HOW | Take your right hand behind you to the back of the saddle or directly on the horse’s croup (top of the hindquarters). Place your left hand on the right side of the saddle or the horse’s withers (where the neck and the back join) use this hand to gently push off the outside of the saddle/withers while lifting your chest up and drawing your right shoulder back. Think about turning your collarbones toward your horse’s rear. Let the crown of your head lift up toward the sky. Hold for 5 deep breaths, twisting a little deeper if possible on every exhale, and lengthening the spine more on every inhale. Repeat on the other side.
* * * * *
SADDLE CAMEL | USTRASANA, or the camel, is a lovely heart-opening back bend. Heart-opening poses encourage emotional release, and help a rider be sensitive to her emotional state so she can connect with her horse. Camel pose counters rounded shoulders and addresses poor posture while increasing spinal flexibility.
HOW | Place your hands behind you on the edge of the saddle or on your horse. Establish your seat and feel your seat bones connect to your horse, making sure your hips and legs are relaxed and open. Gently begin to push off your fingertips to lift your chest toward the sky. Feel the arch in your mid and upper back. You can gently release your head back or, if that bothers your neck, look straight up. Use each inhale to expand the chest and lift the heart. Stay here for 5 deep breaths, and use your hands for support as you carefully roll up one vertebra at a time until you are upright.
* * * * *
HIP OPENER | BADDHA KONASANA, or bound angle pose, is a pose I think about a lot while on horseback. The same opening of the hips allows the heels to drop down in the stirrups and facilitates using your inner leg muscles to direct the horse. Open hips are beneficial for a lot more than horseback riding – how about just releasing tension? The first place we normally think of as holding tension is the neck and shoulder area; but the hips also collect a great deal of our stress so working to open them is a worthy cause. It’s a lovely beginning hip opener for everyone.

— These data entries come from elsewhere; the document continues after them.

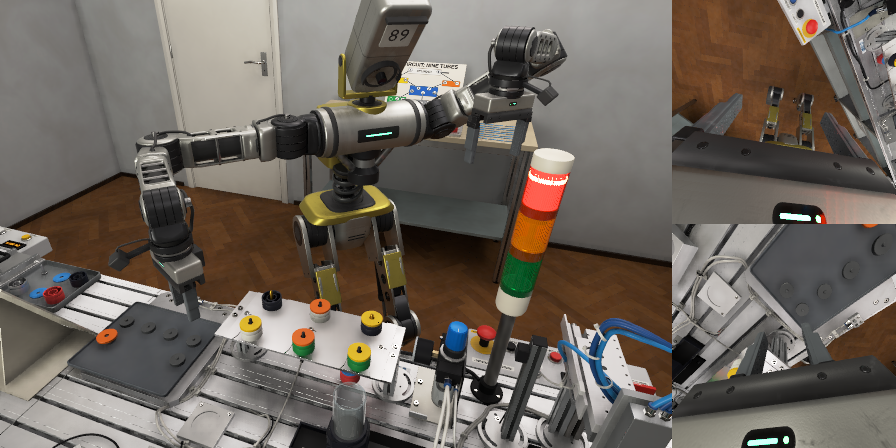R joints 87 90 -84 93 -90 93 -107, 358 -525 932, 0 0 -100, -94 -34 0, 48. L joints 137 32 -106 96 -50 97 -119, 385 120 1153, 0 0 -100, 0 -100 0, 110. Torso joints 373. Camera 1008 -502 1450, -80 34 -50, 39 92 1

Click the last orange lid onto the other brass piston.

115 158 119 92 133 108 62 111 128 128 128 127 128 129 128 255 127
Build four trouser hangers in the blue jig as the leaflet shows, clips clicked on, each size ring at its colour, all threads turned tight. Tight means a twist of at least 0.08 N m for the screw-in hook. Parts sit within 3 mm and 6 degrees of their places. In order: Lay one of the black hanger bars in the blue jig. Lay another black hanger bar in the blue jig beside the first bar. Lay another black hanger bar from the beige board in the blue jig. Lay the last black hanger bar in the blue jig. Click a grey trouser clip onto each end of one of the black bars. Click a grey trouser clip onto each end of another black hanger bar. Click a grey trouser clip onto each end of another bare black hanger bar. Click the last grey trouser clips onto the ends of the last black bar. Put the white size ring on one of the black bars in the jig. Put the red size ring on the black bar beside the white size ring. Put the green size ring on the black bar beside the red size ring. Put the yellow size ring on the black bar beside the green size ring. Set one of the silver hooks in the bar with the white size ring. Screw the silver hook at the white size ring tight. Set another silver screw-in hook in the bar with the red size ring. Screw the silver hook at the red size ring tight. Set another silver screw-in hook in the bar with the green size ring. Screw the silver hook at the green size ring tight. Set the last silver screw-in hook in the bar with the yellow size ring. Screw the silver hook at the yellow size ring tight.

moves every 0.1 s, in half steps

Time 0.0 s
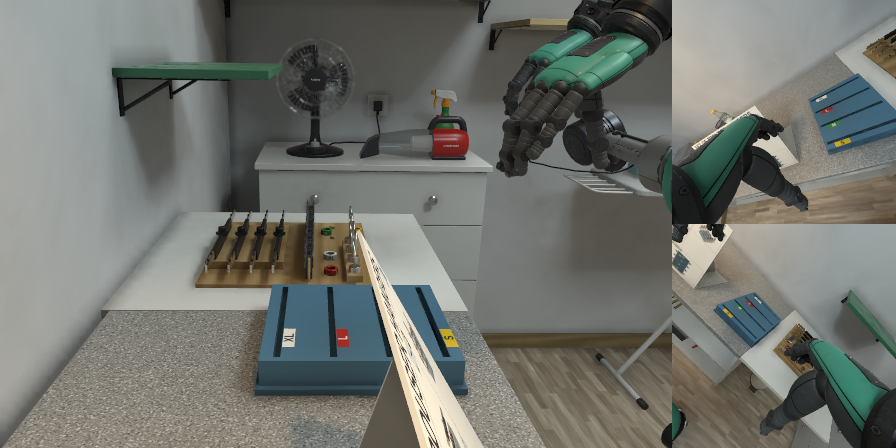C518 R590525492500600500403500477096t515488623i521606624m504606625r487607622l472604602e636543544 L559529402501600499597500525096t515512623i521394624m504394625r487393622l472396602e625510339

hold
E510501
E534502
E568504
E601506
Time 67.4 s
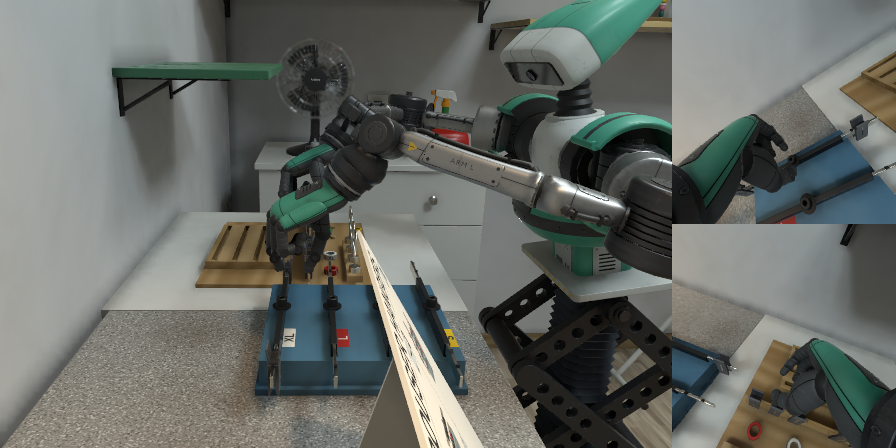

HOW | Sit down on a lightly padded surface (such as a yoga mat or soft ground) and reach back to take your butt cheeks out and back so you feel the sit bones at the bottom of your pelvis connect to the floor. Bring the soles of your feet together, about 4-6 inches from the hips (the more open your hips and knees are, the closer your feet will come in). If your knees are not dropping very far, you can place blocks or blankets under them for support. Interlace your fingers underneath your feet, taking care not to pull the toes up. Keep a light and relaxed grip. Now tune into your posture; draw your navel in toward your spine to activate your core and straighten your back. Relax your shoulders and lift your chin slightly. You may remain here, or begin to slowly and gently come forward with your upper body, keeping a straight back and directing your chin toward the floor in front of you. Think about lengthening your spine – stop coming forward when your back starts to round. Hold for 25 slow, deep breaths. Before getting up, straighten your legs out in front of you for a moment.